The performance analysis of classification using Support Vector Machine on colon cancer dataset shows that, SVM-RFE feature selection technique method achieves necessary higher value in the datasets on performance parameters such as the accuracy, timing, sensitivity, specificity, and prediction when compared to the ANOVA feature selection method. When the dataset is of high dimensional, by application of dimensionality reduction, some valuable data are considered and the accuracy of an algorithm increases by removing unnecessary data. The feature selection algorithm using ANOVA for high dimensional datasets plays an important role, it improves the performance of feature extraction methods, and SVM-RFE also enhances the classification algorithm “SVM” performance, in terms of accuracy, sensitivity, specificity and precision.

5 Conclusion

In the past few years, remarkable works have been done on the innovation of microarray, improvement as far as the execution measurements and productivity that are extraordinarily influenced by exploratory plan, activity and the data analysis forms are in trends to enhance the performance. cancer is a deadly insect comprising of various kinds. Small sample sizes of high dimensionality are main characteristics of microarray data and they are challenging data analysis criterion.
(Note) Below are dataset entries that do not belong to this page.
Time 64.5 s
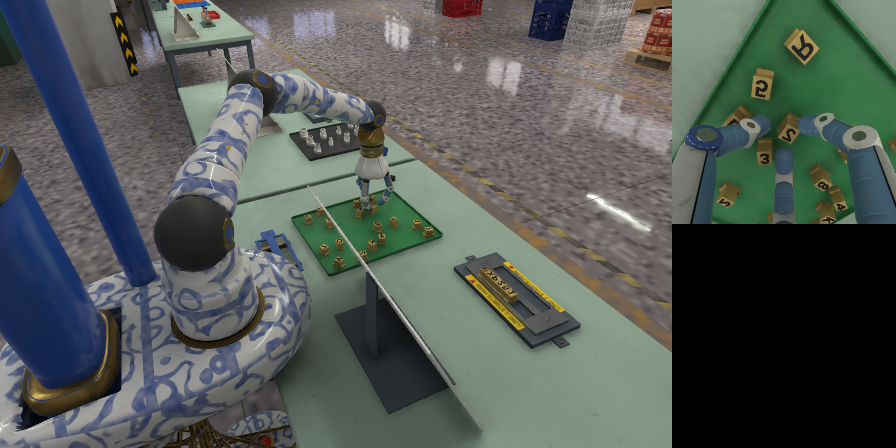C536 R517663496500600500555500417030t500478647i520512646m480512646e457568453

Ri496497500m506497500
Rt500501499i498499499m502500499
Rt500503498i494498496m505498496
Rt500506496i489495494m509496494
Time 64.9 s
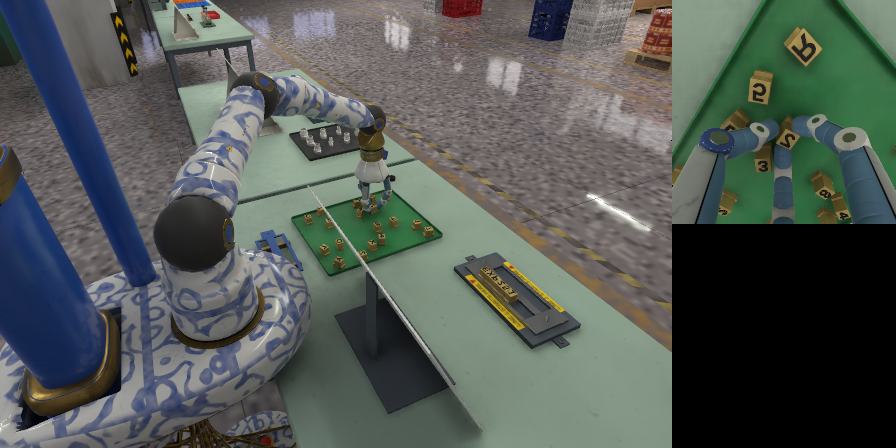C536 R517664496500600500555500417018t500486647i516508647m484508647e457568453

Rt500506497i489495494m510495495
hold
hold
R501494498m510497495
The significance of classification of colon cancer into gatherings has prompted numerous researches. By examination, this study classifies a colon cancer data by using SVM on reduced dimensional data that employs RFE and ANOVA algorithms. The experiment accomplished a comparable result that shows that SVM-RFE outperforms ANOVA-SVM with 93%. Further studies should be conducted to improve performance of Machine Learning based methods by using more data and hybridized models.